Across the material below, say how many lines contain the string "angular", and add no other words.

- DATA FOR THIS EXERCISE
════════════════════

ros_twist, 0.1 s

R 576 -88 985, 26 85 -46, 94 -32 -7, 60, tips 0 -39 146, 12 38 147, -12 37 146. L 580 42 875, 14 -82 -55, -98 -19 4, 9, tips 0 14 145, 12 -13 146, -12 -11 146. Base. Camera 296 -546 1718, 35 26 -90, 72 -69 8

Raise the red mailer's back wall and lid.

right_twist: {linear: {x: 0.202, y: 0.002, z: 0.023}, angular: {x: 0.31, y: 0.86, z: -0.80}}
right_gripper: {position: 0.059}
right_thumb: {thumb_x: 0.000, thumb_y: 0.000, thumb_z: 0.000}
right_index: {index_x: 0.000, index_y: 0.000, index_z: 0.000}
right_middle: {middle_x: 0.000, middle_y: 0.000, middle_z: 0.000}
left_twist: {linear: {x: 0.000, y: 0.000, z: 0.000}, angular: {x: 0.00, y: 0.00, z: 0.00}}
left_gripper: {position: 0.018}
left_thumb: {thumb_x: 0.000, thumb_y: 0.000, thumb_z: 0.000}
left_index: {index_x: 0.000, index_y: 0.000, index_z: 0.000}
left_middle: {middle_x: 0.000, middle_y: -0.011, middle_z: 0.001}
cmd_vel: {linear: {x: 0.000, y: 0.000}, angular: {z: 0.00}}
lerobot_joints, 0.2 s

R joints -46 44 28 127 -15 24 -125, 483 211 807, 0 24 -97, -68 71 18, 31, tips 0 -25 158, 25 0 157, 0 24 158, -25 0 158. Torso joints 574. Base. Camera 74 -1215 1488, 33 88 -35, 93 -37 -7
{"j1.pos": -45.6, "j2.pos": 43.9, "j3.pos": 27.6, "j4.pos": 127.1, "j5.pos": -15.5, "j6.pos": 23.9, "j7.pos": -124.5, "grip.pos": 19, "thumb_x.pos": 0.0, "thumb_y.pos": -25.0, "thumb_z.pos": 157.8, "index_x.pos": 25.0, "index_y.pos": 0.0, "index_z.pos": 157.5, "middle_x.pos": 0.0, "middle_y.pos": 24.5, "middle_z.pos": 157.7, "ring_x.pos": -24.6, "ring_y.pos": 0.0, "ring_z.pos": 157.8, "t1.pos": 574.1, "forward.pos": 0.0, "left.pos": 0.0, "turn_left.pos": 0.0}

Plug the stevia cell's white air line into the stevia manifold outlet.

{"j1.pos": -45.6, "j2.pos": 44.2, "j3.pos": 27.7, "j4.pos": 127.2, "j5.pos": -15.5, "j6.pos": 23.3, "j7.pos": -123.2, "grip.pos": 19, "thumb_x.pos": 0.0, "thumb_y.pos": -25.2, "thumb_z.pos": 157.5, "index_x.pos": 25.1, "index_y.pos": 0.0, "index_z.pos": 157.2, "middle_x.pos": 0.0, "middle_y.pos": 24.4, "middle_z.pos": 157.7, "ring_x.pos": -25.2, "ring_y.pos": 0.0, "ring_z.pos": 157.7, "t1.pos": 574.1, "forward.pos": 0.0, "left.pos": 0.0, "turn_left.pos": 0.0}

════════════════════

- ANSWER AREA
3